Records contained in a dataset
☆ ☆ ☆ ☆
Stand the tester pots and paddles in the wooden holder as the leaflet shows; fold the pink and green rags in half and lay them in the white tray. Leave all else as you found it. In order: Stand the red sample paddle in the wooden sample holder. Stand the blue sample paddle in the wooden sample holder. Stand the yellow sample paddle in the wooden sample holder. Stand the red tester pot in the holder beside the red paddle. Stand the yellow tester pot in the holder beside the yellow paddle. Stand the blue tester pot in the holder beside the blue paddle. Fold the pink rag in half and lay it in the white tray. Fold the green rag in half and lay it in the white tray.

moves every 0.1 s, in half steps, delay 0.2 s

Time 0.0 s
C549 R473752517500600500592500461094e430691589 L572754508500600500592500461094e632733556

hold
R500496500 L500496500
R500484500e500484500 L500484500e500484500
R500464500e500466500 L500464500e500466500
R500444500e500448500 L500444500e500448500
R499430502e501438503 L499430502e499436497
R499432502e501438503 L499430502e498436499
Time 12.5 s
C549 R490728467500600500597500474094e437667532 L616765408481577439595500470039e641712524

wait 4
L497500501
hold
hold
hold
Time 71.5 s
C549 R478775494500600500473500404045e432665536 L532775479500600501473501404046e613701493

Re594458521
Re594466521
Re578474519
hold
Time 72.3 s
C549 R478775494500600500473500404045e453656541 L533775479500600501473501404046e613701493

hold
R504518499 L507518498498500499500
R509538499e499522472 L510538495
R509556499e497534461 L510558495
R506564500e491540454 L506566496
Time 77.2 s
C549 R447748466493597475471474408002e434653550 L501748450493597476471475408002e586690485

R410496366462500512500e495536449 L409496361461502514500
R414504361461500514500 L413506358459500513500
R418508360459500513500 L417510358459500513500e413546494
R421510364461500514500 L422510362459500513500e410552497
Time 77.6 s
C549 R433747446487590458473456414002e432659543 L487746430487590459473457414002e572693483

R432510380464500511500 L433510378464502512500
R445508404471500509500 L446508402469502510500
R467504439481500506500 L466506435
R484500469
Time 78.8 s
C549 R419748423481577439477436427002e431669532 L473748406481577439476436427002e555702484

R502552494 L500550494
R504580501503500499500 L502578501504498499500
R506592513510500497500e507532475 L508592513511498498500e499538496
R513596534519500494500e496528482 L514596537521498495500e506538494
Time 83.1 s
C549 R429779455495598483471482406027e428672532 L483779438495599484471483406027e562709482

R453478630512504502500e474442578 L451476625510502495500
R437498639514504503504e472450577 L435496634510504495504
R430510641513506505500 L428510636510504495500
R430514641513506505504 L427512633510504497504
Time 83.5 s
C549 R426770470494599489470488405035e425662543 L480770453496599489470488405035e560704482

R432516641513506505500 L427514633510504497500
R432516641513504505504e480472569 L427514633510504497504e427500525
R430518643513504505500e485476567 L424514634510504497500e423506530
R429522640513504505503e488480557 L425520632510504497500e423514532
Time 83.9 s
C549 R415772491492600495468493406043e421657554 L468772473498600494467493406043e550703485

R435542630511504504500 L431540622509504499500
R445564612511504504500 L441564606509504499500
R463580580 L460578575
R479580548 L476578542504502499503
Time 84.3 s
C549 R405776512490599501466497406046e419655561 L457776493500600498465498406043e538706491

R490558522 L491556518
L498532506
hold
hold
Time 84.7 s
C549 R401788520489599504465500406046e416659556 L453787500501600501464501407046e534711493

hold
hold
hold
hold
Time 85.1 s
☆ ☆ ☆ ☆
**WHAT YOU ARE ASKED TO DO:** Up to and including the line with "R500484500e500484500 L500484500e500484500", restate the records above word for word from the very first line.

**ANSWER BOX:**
Stand the tester pots and paddles in the wooden holder as the leaflet shows; fold the pink and green rags in half and lay them in the white tray. Leave all else as you found it. In order: Stand the red sample paddle in the wooden sample holder. Stand the blue sample paddle in the wooden sample holder. Stand the yellow sample paddle in the wooden sample holder. Stand the red tester pot in the holder beside the red paddle. Stand the yellow tester pot in the holder beside the yellow paddle. Stand the blue tester pot in the holder beside the blue paddle. Fold the pink rag in half and lay it in the white tray. Fold the green rag in half and lay it in the white tray.

moves every 0.1 s, in half steps, delay 0.2 s

Time 0.0 s
C549 R473752517500600500592500461094e430691589 L572754508500600500592500461094e632733556

hold
R500496500 L500496500
R500484500e500484500 L500484500e500484500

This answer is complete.